Tuberville, Britt Use Bipartisanship as Wedge to Advance Alabama’s Needs

Greg Markley


Many have heard the quote by Benjamin Franklin, a Founding Father. But the setting for his saying, “Nothing is certain but death and taxes,” has seldom been noted. Franklin said that quote (in French) to a friend in a 1789 letter he sent to France. It indicated his concern that the nascent U.S. Constitution might someday falter, as all do except “death and taxes.”

U.S. Sens. Tommy Tuberville and Katie Britt have not signed on to the idea in the discouraging Franklin quote. They wish to use bipartisanship for both short-term and long-term purposes. Short-term is that Democrats have a majority of 51 seats (with the three independents). Republicans such as Tuberville and Britt know the math and adjust to it. Long-term, they hope bipartisanship leads to legislative victories.

Both senators are conservatives faithful to the Republican Party. But they have unique backgrounds that help them with legislative work. Tuberville knows a lot about teamwork and forming winning coalitions. He was a college football coach for 40 years. He had outstanding success at Auburn University (1999-2008).

Britt brings her two years of experience as chief of staff for Sen. Richard Shelby. Now 99th in seniority in the Senate, she already knows some senators via her position with Shelby. (She was briefly the 100th senator in seniority; John Peter Ricketts of Nebraska was appointed.) Britt also served as CEO of the Business Council of Alabama (2018-2021).

“I just don’t take it as a Republican bill or Democratic bill, I look for all bills that are going to be helpful for the people of the state of Alabama,” Tubberville said. “Joe Manchin (D-WV) and I are on the Armed Services Committee; we’ve discussed many bills. I worked with Sen. Kirsten Gillibrand (D-NY), Sen. Kyrsten Sinema (I-AZ). There is some partisanship, but there are still a lot of things we can do in the Senate as a whole. This is still America.”

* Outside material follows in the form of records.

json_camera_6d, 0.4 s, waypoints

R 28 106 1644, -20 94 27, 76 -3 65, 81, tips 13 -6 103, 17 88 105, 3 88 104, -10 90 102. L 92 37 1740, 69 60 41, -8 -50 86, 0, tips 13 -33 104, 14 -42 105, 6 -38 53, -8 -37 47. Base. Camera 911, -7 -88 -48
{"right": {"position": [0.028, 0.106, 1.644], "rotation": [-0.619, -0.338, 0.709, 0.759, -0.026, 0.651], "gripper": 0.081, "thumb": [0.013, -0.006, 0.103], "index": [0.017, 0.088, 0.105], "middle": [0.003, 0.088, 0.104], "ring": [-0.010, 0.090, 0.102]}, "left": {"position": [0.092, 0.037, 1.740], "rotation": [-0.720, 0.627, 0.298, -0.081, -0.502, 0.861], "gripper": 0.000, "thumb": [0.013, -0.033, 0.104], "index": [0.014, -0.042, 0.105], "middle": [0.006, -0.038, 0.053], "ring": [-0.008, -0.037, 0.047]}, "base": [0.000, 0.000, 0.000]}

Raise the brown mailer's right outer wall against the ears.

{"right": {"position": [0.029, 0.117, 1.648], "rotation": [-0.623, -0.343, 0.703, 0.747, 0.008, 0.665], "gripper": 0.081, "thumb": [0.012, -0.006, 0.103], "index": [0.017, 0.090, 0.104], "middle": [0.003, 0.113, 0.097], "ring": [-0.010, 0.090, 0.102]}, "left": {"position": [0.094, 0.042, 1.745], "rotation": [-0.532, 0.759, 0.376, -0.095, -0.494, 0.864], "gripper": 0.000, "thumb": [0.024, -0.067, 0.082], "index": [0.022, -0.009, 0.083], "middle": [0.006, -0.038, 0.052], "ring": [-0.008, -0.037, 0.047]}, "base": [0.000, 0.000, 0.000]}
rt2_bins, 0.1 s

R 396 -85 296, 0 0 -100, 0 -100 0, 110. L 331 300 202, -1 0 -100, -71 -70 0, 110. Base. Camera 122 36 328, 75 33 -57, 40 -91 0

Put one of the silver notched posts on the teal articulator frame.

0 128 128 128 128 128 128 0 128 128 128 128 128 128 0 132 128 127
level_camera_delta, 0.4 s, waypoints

Tuberville recently introduced the Foreign Adversary Risk Management (FARM) Act along with two Republican congressmen, Ronny Jackson (TX-13) and Pete Sessions (TX-17). Making this bipartisan are Democrats Vicente Gonzales (TX-34) and Abigail Spanberger (VA-07). Tuberville designed such a bill “because we’ve seen an alarming increase in foreign purchases of farm land and food companies, particularly by China.”

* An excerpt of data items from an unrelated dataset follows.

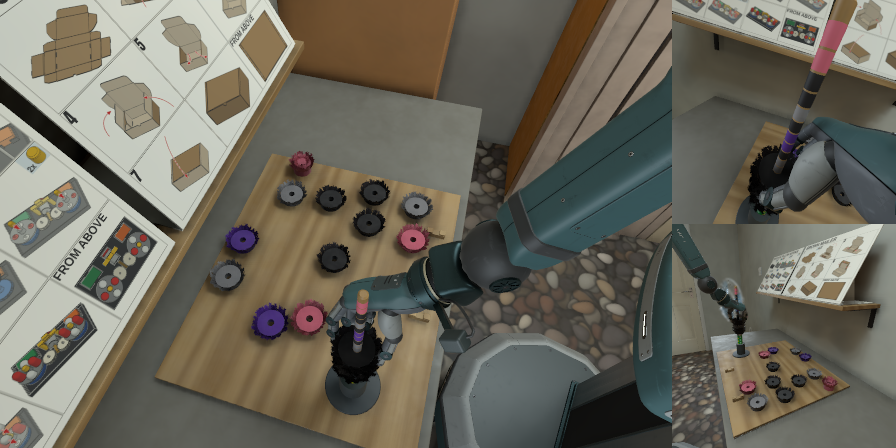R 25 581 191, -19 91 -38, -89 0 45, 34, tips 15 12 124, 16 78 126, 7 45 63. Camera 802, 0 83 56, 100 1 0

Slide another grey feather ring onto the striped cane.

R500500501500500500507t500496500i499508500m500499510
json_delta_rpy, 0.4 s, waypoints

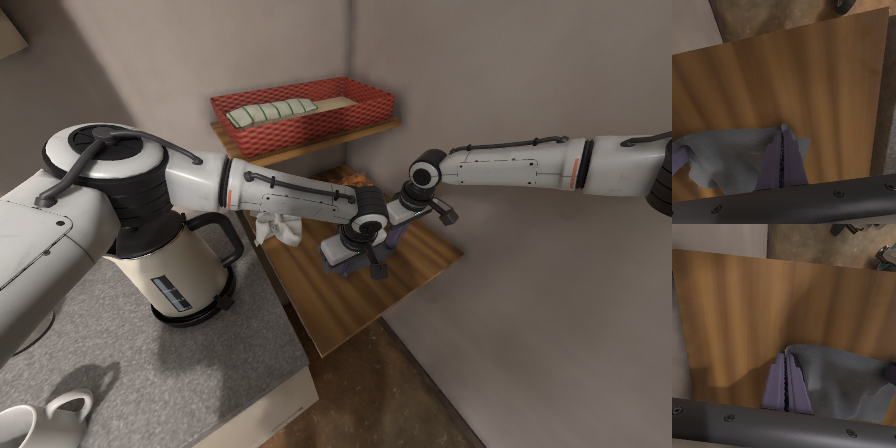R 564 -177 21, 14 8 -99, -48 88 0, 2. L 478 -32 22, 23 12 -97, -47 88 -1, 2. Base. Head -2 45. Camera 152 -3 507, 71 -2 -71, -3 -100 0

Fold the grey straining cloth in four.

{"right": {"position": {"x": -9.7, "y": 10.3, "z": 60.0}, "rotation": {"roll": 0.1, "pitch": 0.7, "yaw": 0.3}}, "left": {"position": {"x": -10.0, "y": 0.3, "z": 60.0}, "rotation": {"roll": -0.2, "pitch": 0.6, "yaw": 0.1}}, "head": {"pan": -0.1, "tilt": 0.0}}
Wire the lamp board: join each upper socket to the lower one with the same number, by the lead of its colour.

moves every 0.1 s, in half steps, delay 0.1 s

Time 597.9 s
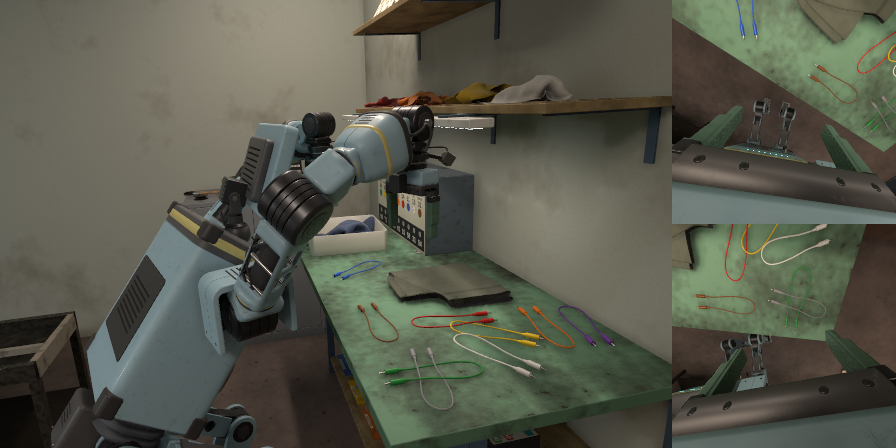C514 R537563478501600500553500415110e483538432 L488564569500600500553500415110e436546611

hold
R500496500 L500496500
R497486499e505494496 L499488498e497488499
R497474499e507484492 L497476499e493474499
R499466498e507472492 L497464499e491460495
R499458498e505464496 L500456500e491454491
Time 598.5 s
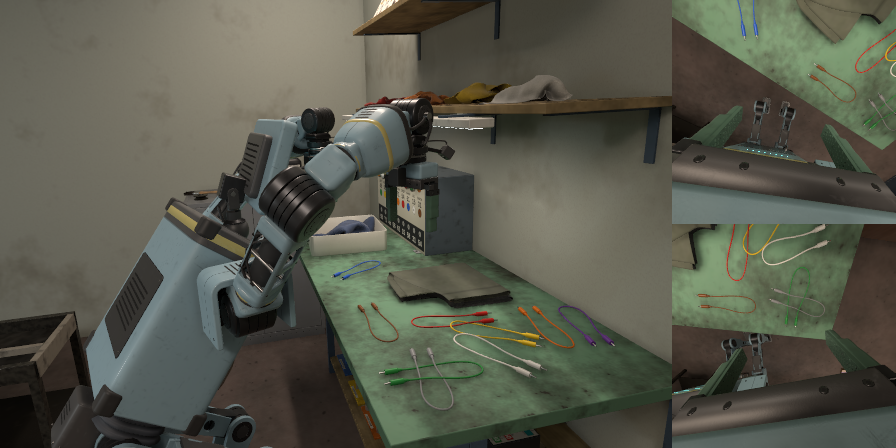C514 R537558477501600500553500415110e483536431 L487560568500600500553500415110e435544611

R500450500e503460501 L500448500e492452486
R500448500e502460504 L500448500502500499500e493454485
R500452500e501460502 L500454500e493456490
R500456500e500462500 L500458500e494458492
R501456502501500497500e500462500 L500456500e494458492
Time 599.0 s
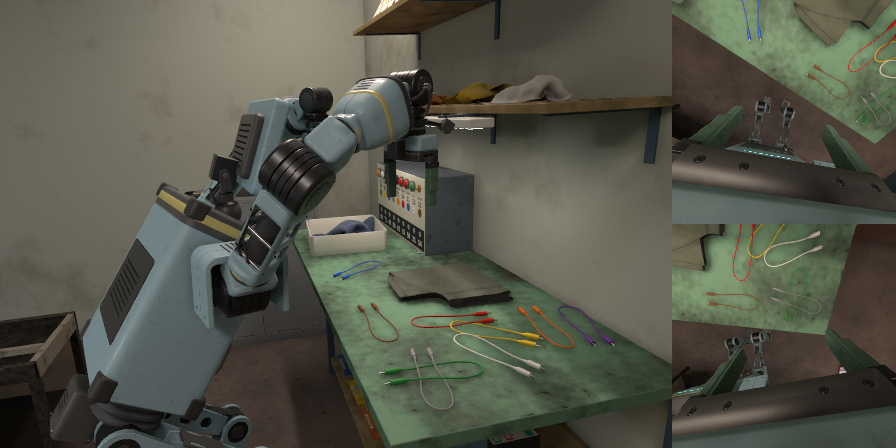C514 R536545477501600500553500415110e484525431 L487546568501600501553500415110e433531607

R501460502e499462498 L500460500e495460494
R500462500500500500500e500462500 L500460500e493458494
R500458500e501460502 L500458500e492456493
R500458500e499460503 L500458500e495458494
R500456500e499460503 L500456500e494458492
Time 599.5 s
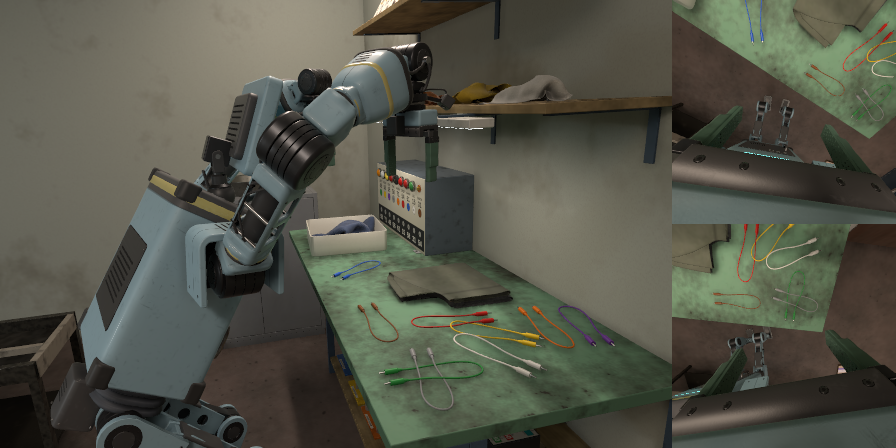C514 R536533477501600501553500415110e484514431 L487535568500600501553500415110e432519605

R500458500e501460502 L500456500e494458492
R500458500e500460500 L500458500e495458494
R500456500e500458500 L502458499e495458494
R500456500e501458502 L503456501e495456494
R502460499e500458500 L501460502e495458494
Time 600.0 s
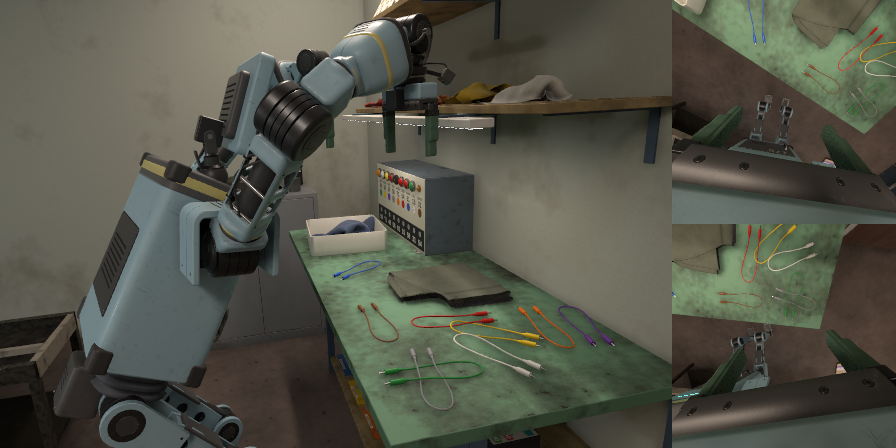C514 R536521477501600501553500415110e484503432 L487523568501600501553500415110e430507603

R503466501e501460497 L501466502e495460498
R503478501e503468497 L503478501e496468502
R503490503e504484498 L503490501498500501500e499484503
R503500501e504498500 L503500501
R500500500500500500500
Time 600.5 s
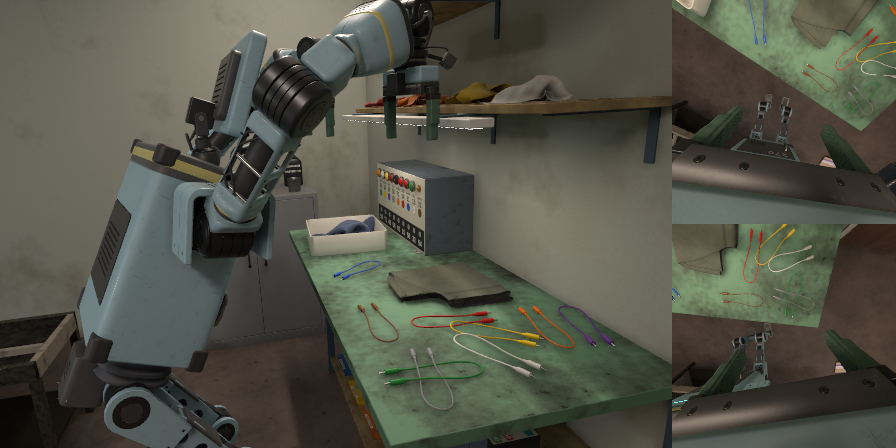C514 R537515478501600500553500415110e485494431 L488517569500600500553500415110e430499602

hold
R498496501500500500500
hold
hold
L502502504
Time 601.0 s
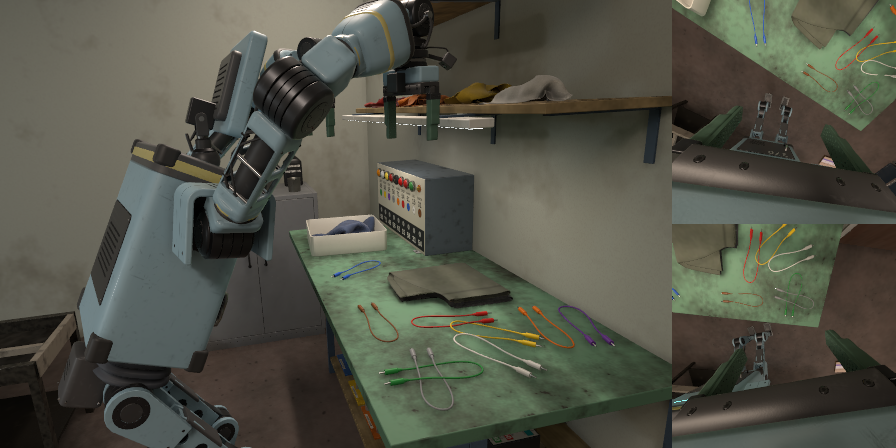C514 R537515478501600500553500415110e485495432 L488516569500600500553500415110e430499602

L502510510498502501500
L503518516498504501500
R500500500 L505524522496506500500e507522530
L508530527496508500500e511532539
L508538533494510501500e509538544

Not all scholars of politics favor bipartisanship. Take Sam Haselby, an historian of the United States, who wrote “Divided we stand: The problem with bipartisanship” for the Boston Globe in 2009. He contrasts partisanship with bipartisanship and found that the former was preferable for a democracy.

“By contrast, bipartisanship can cloak corruption, obscure chasms between politicians and the people they are supposed to be serving, or simply show that the leadership of both parties has become a closed club. In principle and in practice, a serious partisanship — one that brings fresh reason to bear on orthodoxy — is fundamental to a healthy democracy.”

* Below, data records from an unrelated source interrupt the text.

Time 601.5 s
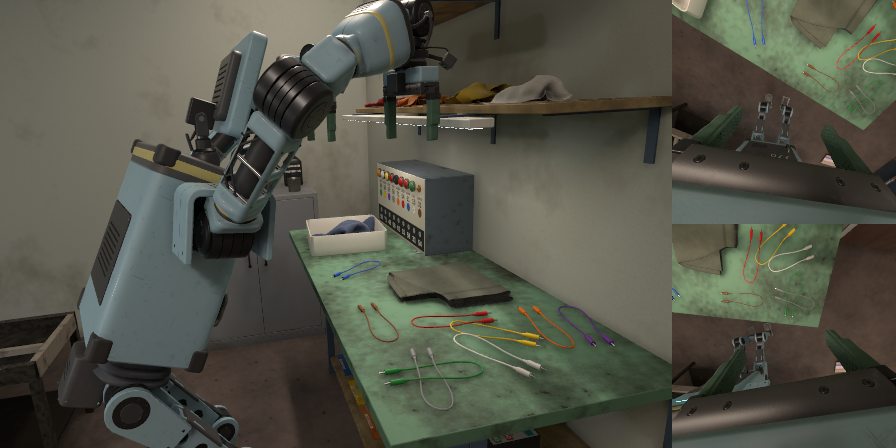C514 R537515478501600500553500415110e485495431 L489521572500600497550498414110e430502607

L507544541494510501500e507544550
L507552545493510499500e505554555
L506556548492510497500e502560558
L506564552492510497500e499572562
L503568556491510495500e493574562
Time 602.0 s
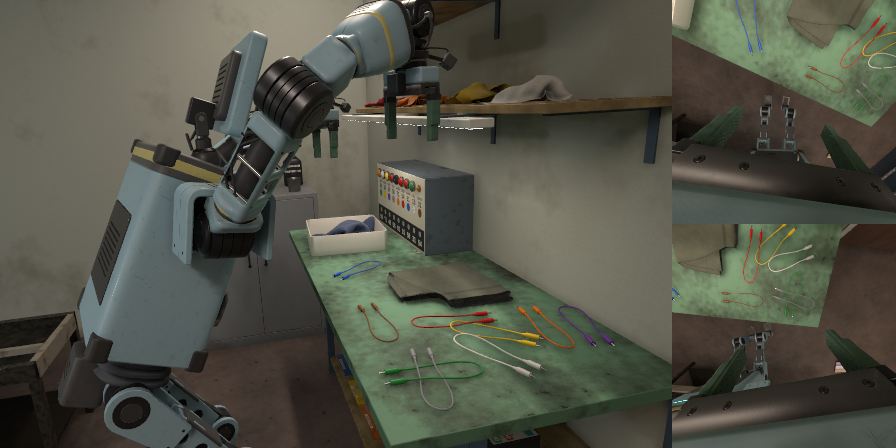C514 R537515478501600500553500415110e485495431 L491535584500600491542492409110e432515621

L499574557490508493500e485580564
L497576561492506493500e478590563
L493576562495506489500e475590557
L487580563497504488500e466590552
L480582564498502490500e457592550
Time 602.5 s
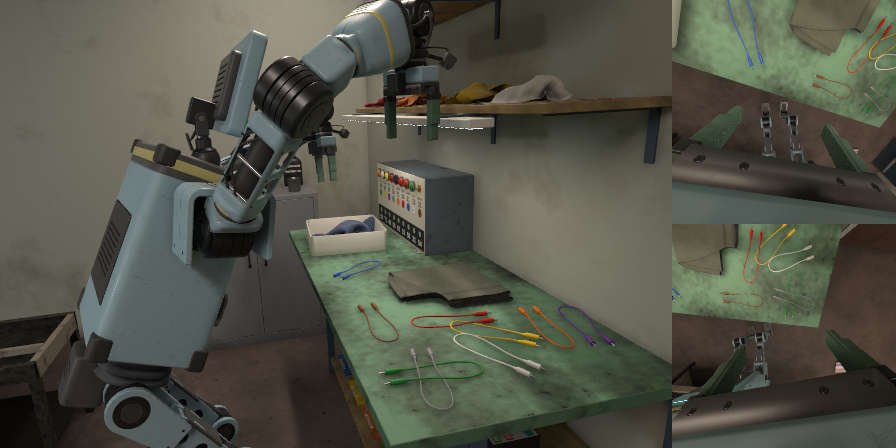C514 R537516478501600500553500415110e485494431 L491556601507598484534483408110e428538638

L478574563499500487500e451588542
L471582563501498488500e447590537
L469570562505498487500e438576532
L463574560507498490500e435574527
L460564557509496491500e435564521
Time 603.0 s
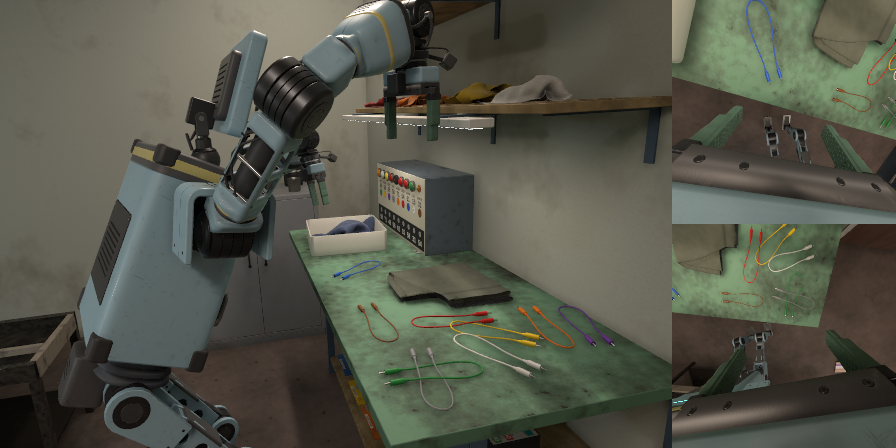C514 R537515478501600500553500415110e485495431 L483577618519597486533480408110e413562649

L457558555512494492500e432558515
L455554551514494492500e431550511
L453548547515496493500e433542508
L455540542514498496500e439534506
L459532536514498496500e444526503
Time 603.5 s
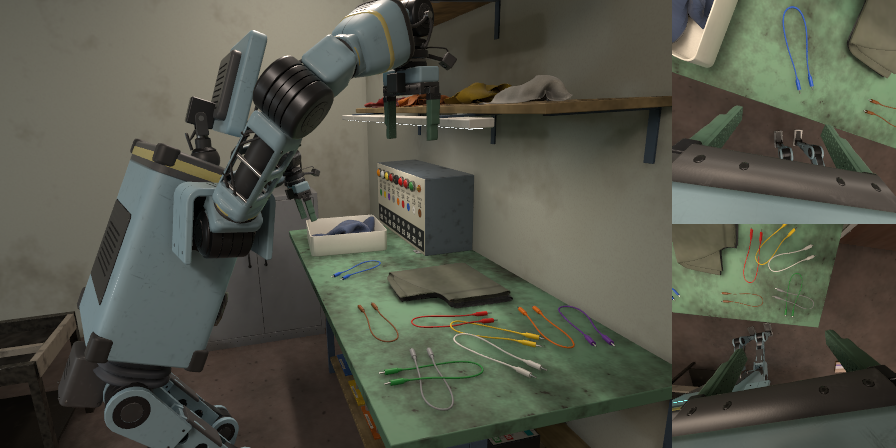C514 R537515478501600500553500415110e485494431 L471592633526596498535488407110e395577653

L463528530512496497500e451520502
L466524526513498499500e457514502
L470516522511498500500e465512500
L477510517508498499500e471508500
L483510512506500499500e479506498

I disagree with Haselby in two ways. First, bills that lack bipartisan input can be seen as illegitimate. When no one from the opposition joins in developing a piece of legislation, the new law is valid but divisive. In the Senate, even one or two legislators chipping in with bipartisanship beats none; a veneer is better than no covering at all.

Second, in a state senate and state house of representatives, often one party has a greater number of legislators while the other has seemingly little power. Alabama’s Senate, for instance, has 27 Republicans and eight Democrats. Alabama’s House after the 2022 election has 105 members, but there are four vacancies. Meanwhile, the Republican majority increased to 77 to 28, more than 3 to 1.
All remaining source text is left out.